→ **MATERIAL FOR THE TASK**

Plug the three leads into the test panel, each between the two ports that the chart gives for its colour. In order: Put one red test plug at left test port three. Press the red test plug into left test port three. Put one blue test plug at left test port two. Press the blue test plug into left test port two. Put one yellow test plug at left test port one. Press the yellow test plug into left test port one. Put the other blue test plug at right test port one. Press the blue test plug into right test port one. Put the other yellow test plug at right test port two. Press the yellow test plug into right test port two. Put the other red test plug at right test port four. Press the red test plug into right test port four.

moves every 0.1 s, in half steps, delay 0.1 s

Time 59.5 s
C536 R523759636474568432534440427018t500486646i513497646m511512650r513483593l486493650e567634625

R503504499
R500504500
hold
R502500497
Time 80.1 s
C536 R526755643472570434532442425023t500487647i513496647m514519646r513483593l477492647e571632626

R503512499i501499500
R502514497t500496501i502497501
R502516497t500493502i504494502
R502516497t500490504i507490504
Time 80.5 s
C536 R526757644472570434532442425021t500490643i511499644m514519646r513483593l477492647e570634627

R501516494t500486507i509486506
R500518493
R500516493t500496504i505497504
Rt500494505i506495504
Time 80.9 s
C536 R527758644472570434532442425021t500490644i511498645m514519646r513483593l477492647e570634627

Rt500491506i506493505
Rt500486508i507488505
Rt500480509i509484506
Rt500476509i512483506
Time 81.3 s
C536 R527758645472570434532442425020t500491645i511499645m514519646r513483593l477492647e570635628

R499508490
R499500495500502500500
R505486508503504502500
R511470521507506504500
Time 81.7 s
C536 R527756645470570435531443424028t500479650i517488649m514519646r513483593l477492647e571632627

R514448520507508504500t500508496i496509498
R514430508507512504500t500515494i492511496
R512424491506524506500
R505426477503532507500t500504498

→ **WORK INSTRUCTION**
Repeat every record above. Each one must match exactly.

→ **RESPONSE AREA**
Plug the three leads into the test panel, each between the two ports that the chart gives for its colour. In order: Put one red test plug at left test port three. Press the red test plug into left test port three. Put one blue test plug at left test port two. Press the blue test plug into left test port two. Put one yellow test plug at left test port one. Press the yellow test plug into left test port one. Put the other blue test plug at right test port one. Press the blue test plug into right test port one. Put the other yellow test plug at right test port two. Press the yellow test plug into right test port two. Put the other red test plug at right test port four. Press the red test plug into right test port four.

moves every 0.1 s, in half steps, delay 0.1 s

Time 59.5 s
C536 R523759636474568432534440427018t500486646i513497646m511512650r513483593l486493650e567634625

R503504499
R500504500
hold
R502500497
Time 80.1 s
C536 R526755643472570434532442425023t500487647i513496647m514519646r513483593l477492647e571632626

R503512499i501499500
R502514497t500496501i502497501
R502516497t500493502i504494502
R502516497t500490504i507490504
Time 80.5 s
C536 R526757644472570434532442425021t500490643i511499644m514519646r513483593l477492647e570634627

R501516494t500486507i509486506
R500518493
R500516493t500496504i505497504
Rt500494505i506495504
Time 80.9 s
C536 R527758644472570434532442425021t500490644i511498645m514519646r513483593l477492647e570634627

Rt500491506i506493505
Rt500486508i507488505
Rt500480509i509484506
Rt500476509i512483506
Time 81.3 s
C536 R527758645472570434532442425020t500491645i511499645m514519646r513483593l477492647e570635628

R499508490
R499500495500502500500
R505486508503504502500
R511470521507506504500
Time 81.7 s
C536 R527756645470570435531443424028t500479650i517488649m514519646r513483593l477492647e571632627

R514448520507508504500t500508496i496509498
R514430508507512504500t500515494i492511496
R512424491506524506500
R505426477503532507500t500504498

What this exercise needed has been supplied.